The City, it’s trains, my guilt etc.
Mumbai.
We all came to this city from various parts of the country. I can though claim to come from one of the farthest place which makes sure that I have to think twice before I go home which is actually a pain. So when we came and finally we were placed at Wadala, the first feeling that came to my mind was anger. Why so far away from my institute?
Since it was useless to complain I calmed myself and so did others (though not all) we finally got used to Wadala. Of course we all got busy with studies (especially quantum mechanics deserves a special mention). Soon came all the assignments, mid-semester etc.
And we finally got the hang of Mumbai. The city of dreams for millions and I wonder how many can realize those dreams. The city has one great communal element in it. Of course I need not mention it. They are none but the local trains of Mumbai. Thousands of commuters travel by these trains and arguably they are the lifeline of this city without which the city will come to a halt. But it is also in these same local trains that we find the real Mumbai. This too of course everybody knows. I will just try to describe it.
A good friend of mine once told me that if I wanted to know the real Mumbai then it is the suburbs where we must live. I think what he said was really true. TIFR for once did a good job and gave us the taste of real Mumbai. They kept us in Wadala.
Due to some of my personal engagements I had to travel in the locals a lot. I don’t know whether you all feel the way or not but whenever I hop into one of the trains I get a strange feeling. I cannot describe it exactly but the feeling actually connects me to all those who are commuting together with me making me feel one of them and making the statement true that the real Mumbai is found in those trains. It actually feels like that we all are covered by the same fog everywhere except that the fog lies inside the heart.
The travels have revealed a lot to me about the people travelling in it. I was once travelling on the Harbor line to Wadala. The man who was sitting on the place near where I was standing was rummaging his pockets. Having nothing to do I was just watching him and trying to get a clue of what he was finding. Finally came out a fifty rupees note. The thing he was looking for. I suddenly realized that it was the only amount that he had in his pocket. That man surely had a family to feed, children’s to be send to schools and what not. And there he was with only fifty rupees in his pocket. And I was there with more than a thousand rupees in my pocket thinking about what to buy next. To get out of the guilty feeling that somehow I was responsible for such a state of affairs I quietly moved to another place. I soon got down, a remorseless man, buying whatever I was thinking of buying; with a thought that how could I alone bring a change? After all I am not responsible for such state of affairs.
Such guilt never dies though and you yourself must have experienced it. It comes back to me when I refuse to give a coin to the children who beg on the trains. When I see the people sleeping on the footpath at night while going to Wadala by the bus. When I see an old bullock pulling a kerosene oil tank with an old man sitting on it. When I walk below the foot over bridge at Wadala station and a train is passing by. When I see a fruit seller near the same station not only selling fruits but also massaging the feet of his ailing father by rubbing oil on it.
I finally realize that there is no escape from the guilt. To be free you should not feel it in the first place.
So the city of dreams finally made me realize all the guilt within me. It made me see through myself. How I have changed all over the years from childhood to adulthood, from innocence to selfishness and much more.

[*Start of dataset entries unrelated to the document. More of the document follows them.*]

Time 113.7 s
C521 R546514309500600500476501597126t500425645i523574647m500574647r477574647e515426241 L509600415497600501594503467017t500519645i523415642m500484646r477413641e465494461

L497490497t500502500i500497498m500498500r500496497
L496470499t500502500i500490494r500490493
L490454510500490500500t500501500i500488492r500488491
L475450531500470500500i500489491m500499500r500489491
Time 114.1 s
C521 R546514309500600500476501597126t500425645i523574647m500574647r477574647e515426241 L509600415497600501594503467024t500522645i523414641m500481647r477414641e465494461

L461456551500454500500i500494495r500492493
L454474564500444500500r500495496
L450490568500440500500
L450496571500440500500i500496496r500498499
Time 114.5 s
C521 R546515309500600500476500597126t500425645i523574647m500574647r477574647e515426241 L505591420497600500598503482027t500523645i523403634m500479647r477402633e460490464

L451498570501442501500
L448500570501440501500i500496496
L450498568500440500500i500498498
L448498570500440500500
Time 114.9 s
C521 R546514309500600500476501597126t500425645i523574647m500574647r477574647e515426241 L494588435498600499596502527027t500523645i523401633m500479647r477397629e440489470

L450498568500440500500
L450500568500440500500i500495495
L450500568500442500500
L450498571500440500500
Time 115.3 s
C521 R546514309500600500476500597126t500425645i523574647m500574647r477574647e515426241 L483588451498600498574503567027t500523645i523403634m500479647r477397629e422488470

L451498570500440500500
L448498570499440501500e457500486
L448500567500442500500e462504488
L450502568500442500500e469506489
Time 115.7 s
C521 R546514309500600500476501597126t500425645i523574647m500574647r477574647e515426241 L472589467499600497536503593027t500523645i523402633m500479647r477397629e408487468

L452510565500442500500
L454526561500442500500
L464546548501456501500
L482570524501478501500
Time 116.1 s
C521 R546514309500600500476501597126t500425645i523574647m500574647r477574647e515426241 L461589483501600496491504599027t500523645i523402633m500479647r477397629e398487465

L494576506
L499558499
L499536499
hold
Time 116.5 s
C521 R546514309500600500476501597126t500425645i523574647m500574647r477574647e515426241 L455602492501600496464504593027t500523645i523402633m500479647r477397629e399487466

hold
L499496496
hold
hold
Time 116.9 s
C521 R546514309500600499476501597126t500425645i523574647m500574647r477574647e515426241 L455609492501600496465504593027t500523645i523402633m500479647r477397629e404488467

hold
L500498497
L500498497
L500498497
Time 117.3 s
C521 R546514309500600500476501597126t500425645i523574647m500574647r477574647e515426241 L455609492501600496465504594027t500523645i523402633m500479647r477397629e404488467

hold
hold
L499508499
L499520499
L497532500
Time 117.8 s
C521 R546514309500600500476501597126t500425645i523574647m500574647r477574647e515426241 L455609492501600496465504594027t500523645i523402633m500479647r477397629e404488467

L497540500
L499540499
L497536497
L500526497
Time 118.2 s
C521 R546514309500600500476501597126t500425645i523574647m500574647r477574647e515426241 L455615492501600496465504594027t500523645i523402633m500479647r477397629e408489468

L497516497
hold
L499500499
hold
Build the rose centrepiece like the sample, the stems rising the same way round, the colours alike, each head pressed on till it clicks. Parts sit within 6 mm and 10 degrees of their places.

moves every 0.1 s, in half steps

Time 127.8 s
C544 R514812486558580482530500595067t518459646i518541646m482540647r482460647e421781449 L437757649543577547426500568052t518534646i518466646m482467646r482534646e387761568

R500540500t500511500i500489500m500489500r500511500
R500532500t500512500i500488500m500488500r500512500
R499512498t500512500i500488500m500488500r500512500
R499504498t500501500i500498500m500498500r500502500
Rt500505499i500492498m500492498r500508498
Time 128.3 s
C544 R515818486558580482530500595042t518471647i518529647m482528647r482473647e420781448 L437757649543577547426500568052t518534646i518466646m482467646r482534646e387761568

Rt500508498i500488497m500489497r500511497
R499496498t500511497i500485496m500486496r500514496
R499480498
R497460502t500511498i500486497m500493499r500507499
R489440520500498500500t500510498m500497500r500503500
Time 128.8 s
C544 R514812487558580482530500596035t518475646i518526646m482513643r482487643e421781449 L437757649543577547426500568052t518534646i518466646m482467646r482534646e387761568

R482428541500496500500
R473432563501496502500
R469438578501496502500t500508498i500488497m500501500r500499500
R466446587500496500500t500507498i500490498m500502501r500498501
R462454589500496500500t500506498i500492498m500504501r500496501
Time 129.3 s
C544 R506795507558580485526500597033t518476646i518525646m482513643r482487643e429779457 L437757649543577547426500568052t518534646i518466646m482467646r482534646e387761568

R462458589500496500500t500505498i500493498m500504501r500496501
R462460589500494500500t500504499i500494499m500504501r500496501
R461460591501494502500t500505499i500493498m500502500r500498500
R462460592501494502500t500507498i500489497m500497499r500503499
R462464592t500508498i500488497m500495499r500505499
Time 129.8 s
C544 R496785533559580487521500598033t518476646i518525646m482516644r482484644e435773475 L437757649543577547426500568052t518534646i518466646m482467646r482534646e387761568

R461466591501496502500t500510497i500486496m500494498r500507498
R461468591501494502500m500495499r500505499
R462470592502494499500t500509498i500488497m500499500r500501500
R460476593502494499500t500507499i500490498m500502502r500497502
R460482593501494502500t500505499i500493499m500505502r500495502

But of course dear readers(whether you think or not that reading this article was a waste of time) don’t take my words to be the ultimate truth. As Pamuk has rightly said in his novel ‘The Black Book’
“at the end of the day there was nothing to be gained by reminding people that everything that had been ever written, even the greatest and the most authoritative texts in the world, were about dreams, not real life, dreams conjured up by words.”
Maybe what I thought about what I saw was just a dream. I hope so.
Dipankar Nath
First Year,
Research Scholar
DHEP,TIFR

1 comment:
you are from KMC sir? i have done bsc from the same now got admission in Phd there. vivek singh? baba(is his name bhavesh?) are they from chemistry dept. as they were my classmates.